[Python-ideas] Thoughts on lambda expressions

Abe Dillon abedillon at gmail.com
Wed Mar 2 21:00:08 EST 2016



On Wednesday, March 2, 2016 at 7:10:37 PM UTC-6, Sjoerd Job Postmus wrote:
>
> So, I'm looking at my recipe book, and it first tells me which 
> ingredients I need, before telling me how to make the thing I want. 
>

Recipes are full of steps that could refer to other recipes but offer a 
more expressive form:

cream the butter and sugar together  # make cream from butter and sugar

caramelize the sugar  # make caramel from sugar

 Trying to apply the whole recipe metaphor to lambda expressions misses the 
point. Lambda expressions are expressive when their short and surrounded by 
context (like being the first argument to the 'map' function). They aren't 
comparable to a stand-alone recipe. It is possible to write arbitrary 
length programs in a lambda expression but that's not what they're meant 
for and it usually makes code more obfuscated than expressive.
 

>
> I also think your perception that the expression is more important than 
> the signature does not in general hold. After all, one writes 
>
>     def foo(bar, baz): 
>         <recipe> 
>
> instead of 
>
>     def: 
>         <recipe> 
>     as foo(bar, baz) 
>

Yes, that's because function definitions are different than lambda 
expressions and have a different use case. I'm not proposing that function 
definitions should follow the reverse syntax. Defined functions are usually 
abstracted away from any particular context while lambdas only make sense 
in very specific contexts.
 

>
> Furthermore, regarding simple lambdas---as in 
>
>     lambda x: <expression with x> 
>
> The extra reading of `lambda x` is not that problematic.

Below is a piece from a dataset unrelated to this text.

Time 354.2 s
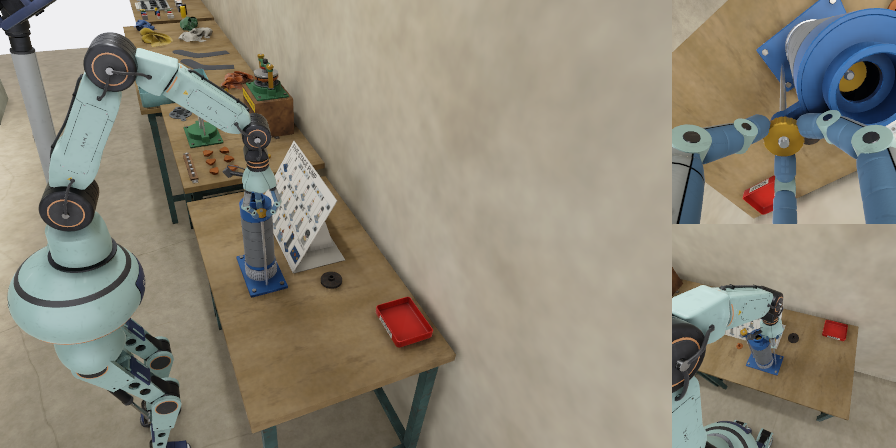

It isn't *that* problematic, but it is noise. It could be better. That's 
what I'm proposing.
 

> However, when 
> you have a lambda needing multiple parameters---as in 
>
>     lambda param1, param2, param3=default: <expression> 
>
> I think the order of the parameters and such is even more important, 
> because it is an easy thing to have in the wrong order. 
>

Again, the use cases for lambdas with complex signatures are very rare. 
Your own investigation confirmed this:
 

> Just out of curiosity, I grepped over the lambdas I could find in my 
> (3.4) standard library. Of the 123 lambdas I found, only 12 of them have 
> more than 1 argument. 
> In most of these 12 cases, the only reason for the many arguments is to 
> capture the value of a variable inside a loop, to make sure it uses the 
> relevant version of that variable (and/or faster lookop).